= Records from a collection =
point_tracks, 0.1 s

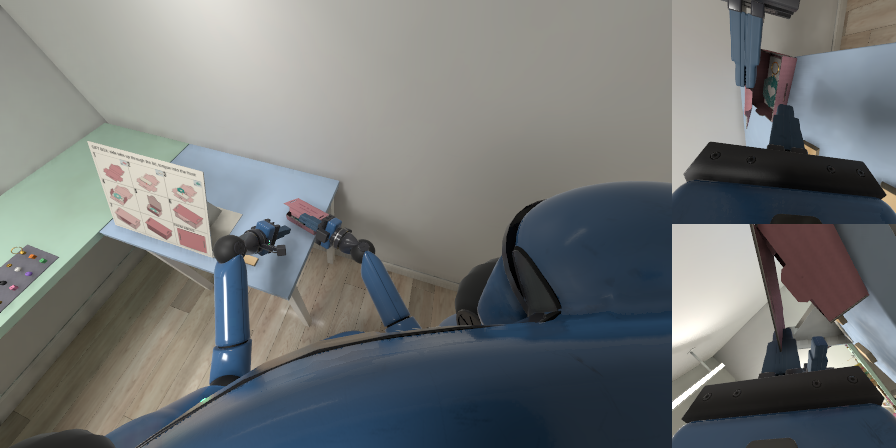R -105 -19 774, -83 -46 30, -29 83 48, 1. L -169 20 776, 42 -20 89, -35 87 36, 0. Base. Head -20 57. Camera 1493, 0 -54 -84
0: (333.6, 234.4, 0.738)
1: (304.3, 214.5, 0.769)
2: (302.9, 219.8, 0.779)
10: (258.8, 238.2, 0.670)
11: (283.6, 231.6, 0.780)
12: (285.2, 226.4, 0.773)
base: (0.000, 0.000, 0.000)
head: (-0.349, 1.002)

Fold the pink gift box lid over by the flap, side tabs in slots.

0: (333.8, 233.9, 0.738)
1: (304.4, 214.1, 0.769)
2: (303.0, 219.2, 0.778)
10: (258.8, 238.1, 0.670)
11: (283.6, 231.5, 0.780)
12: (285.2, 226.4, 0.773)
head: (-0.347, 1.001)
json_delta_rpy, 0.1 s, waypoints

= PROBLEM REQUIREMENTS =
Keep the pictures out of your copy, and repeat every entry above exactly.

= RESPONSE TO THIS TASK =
point_tracks, 0.1 s

R -105 -19 774, -83 -46 30, -29 83 48, 1. L -169 20 776, 42 -20 89, -35 87 36, 0. Base. Head -20 57. Camera 1493, 0 -54 -84
0: (333.6, 234.4, 0.738)
1: (304.3, 214.5, 0.769)
2: (302.9, 219.8, 0.779)
10: (258.8, 238.2, 0.670)
11: (283.6, 231.6, 0.780)
12: (285.2, 226.4, 0.773)
base: (0.000, 0.000, 0.000)
head: (-0.349, 1.002)

Fold the pink gift box lid over by the flap, side tabs in slots.

0: (333.8, 233.9, 0.738)
1: (304.4, 214.1, 0.769)
2: (303.0, 219.2, 0.778)
10: (258.8, 238.1, 0.670)
11: (283.6, 231.5, 0.780)
12: (285.2, 226.4, 0.773)
head: (-0.347, 1.001)
json_delta_rpy, 0.1 s, waypoints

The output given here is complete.